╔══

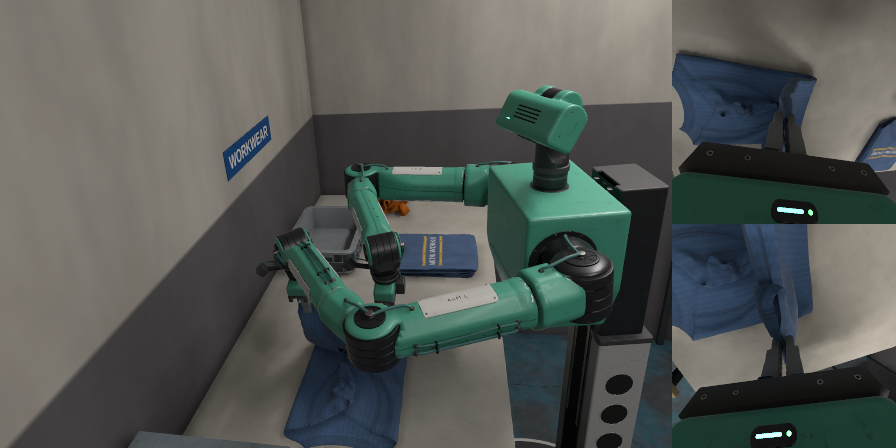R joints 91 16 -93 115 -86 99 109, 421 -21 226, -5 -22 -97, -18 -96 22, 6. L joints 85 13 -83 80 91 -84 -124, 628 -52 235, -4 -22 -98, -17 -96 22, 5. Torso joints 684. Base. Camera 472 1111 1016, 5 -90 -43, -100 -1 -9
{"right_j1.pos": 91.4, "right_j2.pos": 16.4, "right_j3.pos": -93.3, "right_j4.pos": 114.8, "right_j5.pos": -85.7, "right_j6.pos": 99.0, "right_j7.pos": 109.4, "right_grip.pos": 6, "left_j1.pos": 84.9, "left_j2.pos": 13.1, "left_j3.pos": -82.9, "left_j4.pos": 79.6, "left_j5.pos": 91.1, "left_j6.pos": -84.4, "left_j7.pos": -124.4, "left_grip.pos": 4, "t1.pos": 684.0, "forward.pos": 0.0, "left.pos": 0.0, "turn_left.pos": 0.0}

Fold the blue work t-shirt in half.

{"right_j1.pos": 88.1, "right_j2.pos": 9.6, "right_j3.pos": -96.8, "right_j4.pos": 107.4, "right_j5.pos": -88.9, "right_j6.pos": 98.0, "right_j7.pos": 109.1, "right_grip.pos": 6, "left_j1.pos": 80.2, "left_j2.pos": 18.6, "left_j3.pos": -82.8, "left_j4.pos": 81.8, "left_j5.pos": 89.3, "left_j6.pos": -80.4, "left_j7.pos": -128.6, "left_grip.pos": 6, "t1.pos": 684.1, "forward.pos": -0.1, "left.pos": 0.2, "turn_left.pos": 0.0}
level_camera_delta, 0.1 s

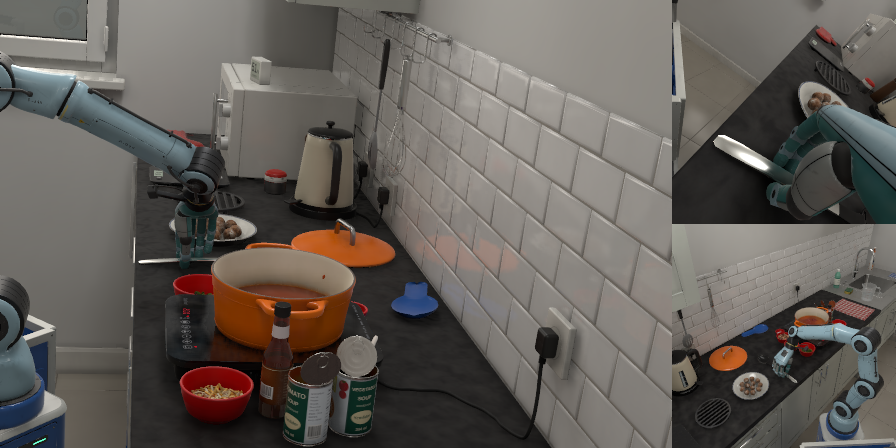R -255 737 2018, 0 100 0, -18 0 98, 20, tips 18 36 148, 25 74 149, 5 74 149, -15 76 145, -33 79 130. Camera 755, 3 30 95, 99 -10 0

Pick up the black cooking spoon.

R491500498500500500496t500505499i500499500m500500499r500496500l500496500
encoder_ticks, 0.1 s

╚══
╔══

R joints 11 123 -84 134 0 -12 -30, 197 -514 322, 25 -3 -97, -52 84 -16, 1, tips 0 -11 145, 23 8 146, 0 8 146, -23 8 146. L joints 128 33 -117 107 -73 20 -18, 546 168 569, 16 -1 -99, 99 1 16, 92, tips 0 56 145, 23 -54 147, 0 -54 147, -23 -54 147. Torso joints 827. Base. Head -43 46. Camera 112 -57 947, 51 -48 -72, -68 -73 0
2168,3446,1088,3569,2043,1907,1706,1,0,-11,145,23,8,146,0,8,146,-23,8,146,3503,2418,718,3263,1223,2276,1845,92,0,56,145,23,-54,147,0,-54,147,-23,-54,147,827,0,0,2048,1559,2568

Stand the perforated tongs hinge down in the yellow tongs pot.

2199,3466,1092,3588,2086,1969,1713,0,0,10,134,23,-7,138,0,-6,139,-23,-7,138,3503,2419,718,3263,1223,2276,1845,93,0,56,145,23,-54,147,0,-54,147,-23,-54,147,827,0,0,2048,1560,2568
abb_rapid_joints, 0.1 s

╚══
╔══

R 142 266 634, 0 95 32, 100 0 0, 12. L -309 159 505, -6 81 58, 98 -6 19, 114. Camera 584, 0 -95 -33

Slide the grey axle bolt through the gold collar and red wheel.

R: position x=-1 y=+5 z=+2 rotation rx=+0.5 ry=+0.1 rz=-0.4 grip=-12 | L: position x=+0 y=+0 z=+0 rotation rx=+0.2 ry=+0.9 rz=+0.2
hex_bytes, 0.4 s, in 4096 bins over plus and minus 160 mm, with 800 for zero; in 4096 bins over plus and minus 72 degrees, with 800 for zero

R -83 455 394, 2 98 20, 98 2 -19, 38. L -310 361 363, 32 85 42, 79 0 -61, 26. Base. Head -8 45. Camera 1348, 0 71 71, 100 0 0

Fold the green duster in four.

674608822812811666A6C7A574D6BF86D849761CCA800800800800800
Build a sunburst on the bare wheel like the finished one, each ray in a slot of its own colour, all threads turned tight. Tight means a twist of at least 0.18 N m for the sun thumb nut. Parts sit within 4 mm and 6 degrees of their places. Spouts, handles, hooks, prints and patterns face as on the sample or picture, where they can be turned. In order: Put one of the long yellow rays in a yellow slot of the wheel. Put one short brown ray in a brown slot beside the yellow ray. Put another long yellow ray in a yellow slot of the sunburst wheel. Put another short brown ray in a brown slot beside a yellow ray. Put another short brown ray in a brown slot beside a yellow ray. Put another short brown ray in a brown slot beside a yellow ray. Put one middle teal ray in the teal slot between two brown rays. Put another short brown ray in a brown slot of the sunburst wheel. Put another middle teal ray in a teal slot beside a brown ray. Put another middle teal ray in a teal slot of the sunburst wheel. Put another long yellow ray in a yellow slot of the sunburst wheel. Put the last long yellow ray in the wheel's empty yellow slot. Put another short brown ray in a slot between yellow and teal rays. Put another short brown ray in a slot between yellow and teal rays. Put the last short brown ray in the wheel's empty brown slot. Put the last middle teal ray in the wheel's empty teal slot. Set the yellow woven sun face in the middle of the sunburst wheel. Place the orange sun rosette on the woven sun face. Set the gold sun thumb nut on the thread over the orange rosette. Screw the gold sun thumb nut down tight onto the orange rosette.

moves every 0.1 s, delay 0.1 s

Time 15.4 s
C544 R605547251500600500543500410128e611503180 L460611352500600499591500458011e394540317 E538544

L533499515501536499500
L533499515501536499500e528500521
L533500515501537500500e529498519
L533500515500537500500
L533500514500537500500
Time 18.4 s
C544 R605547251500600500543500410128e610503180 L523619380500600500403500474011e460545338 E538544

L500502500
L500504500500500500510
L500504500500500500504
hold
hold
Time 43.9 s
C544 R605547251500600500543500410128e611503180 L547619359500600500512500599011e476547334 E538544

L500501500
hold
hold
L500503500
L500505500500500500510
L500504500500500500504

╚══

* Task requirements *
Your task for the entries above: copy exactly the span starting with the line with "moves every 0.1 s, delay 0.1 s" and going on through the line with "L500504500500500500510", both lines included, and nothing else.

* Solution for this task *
moves every 0.1 s, delay 0.1 s

Time 15.4 s
C544 R605547251500600500543500410128e611503180 L460611352500600499591500458011e394540317 E538544

L533499515501536499500
L533499515501536499500e528500521
L533500515501537500500e529498519
L533500515500537500500
L533500514500537500500
Time 18.4 s
C544 R605547251500600500543500410128e610503180 L523619380500600500403500474011e460545338 E538544

L500502500
L500504500500500500510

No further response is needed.